Moreover, it is not only the teacher but the school as a whole that seems to be losing control to Big Tech, Van Dijck warns. “Schools face a push from tech companies to implement ‘their’ software as quickly as possible. The AI-driven software from Microsoft and Google is being rapidly integrated into the platform systems that schools rely on, making it unavoidable.”

 

This carries risks: “I recently heard a computer science teacher in vocational education remark that he felt his students were increasingly being trained to become Microsoft service technicians.” According to Van Dijck, it is crucial that schools do not bend too much to tech companies that have a vested interest in promoting their own hardware and software. After all: “Once tools are embedded in the deepest layers of digital ecosystems, how autonomous can you really be?”

 

Making your own choices

This brings Van Dijck to the issue of infrastructural autonomy, a topic close to her heart, on which she recently sent an open letter to university administrators. At its core is the fundamental question of who controls the digital systems that underpin our research and education. Van Dijck points out that companies like OpenAI in the United States are already signing contracts with entire campuses to roll out their systems to students.

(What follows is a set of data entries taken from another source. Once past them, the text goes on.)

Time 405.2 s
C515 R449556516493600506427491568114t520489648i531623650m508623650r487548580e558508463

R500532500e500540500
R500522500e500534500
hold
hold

What is becoming scarce are human minds capable of concentrated attention”

According to the professor, such a development runs counter to the public mission of the university. She therefore advocates restoring the “ability of educational and research institutions to make their own choices in the digital domain.” In practice, this means that universities must reclaim full control over their own systems and maintain oversight of “where data is stored and who has access to it at what cost.” Initiatives such as GPT-NL (a Dutch AI language model) or the UvA AI Chat are, in her view, the first “small steps toward the larger ideal of an independent digital infrastructure.”

 

Ultimately, Van Dijck brings the discussion back to the essence of education. Whereas Kohnstamm in 1940 longed for more resources, she warns that in 2026 we may be addressing the wrong scarcity. The problem is no longer a lack of tools or information, but the loss of focus: “What is becoming scarce are human minds capable of concentrated attention. So let us invest above all in that: critical thinkers and passionate teachers.”